Syria’s surprise decision to sign the Paris climate agreement comes against the background of a brutal civil war.
Syria’s surprise decision to sign the Paris climate agreement comes against the background of a brutal civil war. Photograph: Sean Gallup/Getty Images
It is recognized as a terrorist-sponsoring country by the United States, just as the Islamic Republic of Iran is held to be, yet the resolve of the West insisting that Assad must surrender the presidency of Syria in light of the fact that he has destroyed much of the infrastructure of its largest cities in his campaign to destroy his opponents, and his brutally lethal treatment of Syria's Sunni majority has now been set aside thanks to Russian intervention. A year ago it was certain that the regime was losing the civil conflict against the Sunni-led opposition groups.

This, despite the presence of Lebanon-based Hezbollah militias fighting alongside the Syrian military, along with Iran's al-Quds groups of the Republican Guard Corps. And then along came Russia because Vladimir Putin saw an opportunity to regain Russian influence in the Middle East, not among its traditional sources like Egypt, and bypassing the Sunni majority, but by supporting Syria in its civil conflict through sending in Russian troops and establishing a seaport and airforce facility from which Russian bombers have been aiding Assad by punishing dissent with lethal bombing raids.
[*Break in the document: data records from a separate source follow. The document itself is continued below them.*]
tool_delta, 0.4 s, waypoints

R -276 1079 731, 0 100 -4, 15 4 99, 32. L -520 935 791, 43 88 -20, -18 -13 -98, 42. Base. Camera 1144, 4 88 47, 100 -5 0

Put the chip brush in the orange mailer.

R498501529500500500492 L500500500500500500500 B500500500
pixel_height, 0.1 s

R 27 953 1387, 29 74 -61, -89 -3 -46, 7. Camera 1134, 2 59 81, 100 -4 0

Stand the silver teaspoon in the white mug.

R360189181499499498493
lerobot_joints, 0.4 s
The tide was effectively turned. The gains made by the Sunni Syrian militias against Assad's Shia Alawite minority rule totally reversed. Had the United States under the Obama administration agreed to adequately train and arm the Sunni rebels and credibly lead them to an organized mission to defeat Assad, many deaths would have been spared, and fewer desperate Syrians made homeless. Russia now has the upper hand, aligning itself with Iran, Hezbollah, Shia militias and Turkey in support of the Syrian regime.

Where previously the Syrian military focused its efforts on battling the Syrian rebels and ignoring the great portions of its territory overrun and captured by the Islamic State of Iraq and the Levant, the situation now is that the rebel groups have been so battered they no longer pose the threat they once did, thanks largely to Russian intervention through its air strikes, enabling attention to turn to fighting ISIL The U.S., training rebel forces through the C.I.A. simply did not trust them enough to enable them sufficiently.
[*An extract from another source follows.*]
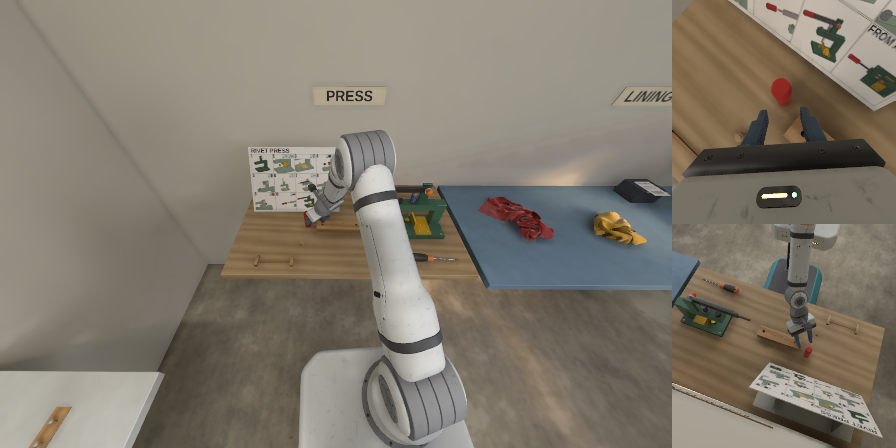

It has been the Kurdish-led forces whom the U.S. and other NATO-aligned nations have been helping to train and to equip that have done the heavy lifting in vanquishing ISIL, driving them from their 'caliphate' geography, and draining them of their massive footholds in Syria and Iraq. The International Criminal Court, which named Sudan's president Omar al-Bashir as a war criminal for his deadly assaults in Darfur, should logically be holding Assad to account for his mass slaughters of Syrians and destruction of Sunni neighbourhoods in Syrian cities.
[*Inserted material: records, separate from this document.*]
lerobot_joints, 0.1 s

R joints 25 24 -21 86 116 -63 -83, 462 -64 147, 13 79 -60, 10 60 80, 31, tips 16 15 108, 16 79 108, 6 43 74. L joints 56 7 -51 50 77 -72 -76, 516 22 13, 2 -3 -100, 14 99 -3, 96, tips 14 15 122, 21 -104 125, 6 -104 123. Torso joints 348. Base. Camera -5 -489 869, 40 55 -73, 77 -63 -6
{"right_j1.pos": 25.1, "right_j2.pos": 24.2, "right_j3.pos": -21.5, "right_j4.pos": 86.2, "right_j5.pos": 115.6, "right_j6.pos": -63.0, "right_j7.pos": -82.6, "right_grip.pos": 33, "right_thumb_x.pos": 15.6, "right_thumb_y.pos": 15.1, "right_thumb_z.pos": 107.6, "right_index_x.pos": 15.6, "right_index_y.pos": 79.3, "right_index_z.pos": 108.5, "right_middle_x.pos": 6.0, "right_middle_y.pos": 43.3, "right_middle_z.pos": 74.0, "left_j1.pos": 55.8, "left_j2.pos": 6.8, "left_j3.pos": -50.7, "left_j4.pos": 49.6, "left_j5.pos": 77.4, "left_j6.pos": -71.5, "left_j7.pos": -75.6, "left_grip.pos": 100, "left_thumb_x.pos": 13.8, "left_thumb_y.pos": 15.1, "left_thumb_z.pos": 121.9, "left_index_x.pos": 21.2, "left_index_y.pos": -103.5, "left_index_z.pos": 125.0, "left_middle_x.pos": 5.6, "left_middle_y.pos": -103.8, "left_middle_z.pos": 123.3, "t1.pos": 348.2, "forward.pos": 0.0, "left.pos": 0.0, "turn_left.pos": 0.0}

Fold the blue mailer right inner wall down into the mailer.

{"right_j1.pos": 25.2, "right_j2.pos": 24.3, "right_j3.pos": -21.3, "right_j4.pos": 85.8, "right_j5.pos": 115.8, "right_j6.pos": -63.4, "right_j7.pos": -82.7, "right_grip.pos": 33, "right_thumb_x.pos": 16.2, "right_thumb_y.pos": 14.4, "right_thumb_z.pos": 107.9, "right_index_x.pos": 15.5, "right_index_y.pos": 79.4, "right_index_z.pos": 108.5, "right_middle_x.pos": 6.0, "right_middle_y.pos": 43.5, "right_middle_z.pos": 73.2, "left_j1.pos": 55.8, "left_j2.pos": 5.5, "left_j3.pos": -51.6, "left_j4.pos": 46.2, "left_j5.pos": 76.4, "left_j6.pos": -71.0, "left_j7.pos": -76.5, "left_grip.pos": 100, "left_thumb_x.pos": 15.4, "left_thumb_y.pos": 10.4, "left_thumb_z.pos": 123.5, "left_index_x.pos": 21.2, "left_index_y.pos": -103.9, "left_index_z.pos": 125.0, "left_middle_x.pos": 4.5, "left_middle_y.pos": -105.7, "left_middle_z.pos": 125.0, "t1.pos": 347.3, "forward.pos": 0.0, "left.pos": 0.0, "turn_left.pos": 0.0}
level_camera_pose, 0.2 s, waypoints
The intention of the West to press the issue of Bashar al-Assad's stepping down from ruling Syria in the dynastic tradition of his brutal father has gone by the wayside. Even Russian efforts to placate that aspiration through allusions to a future election is in reality a sham, since Assad will see no need whatever for a Western-style, democratic election until he has succeeded in destroying possibly most of the presence of Sunni Syrians, leaving the minority Alawites in the majority to vote overwhelmingly for their hero.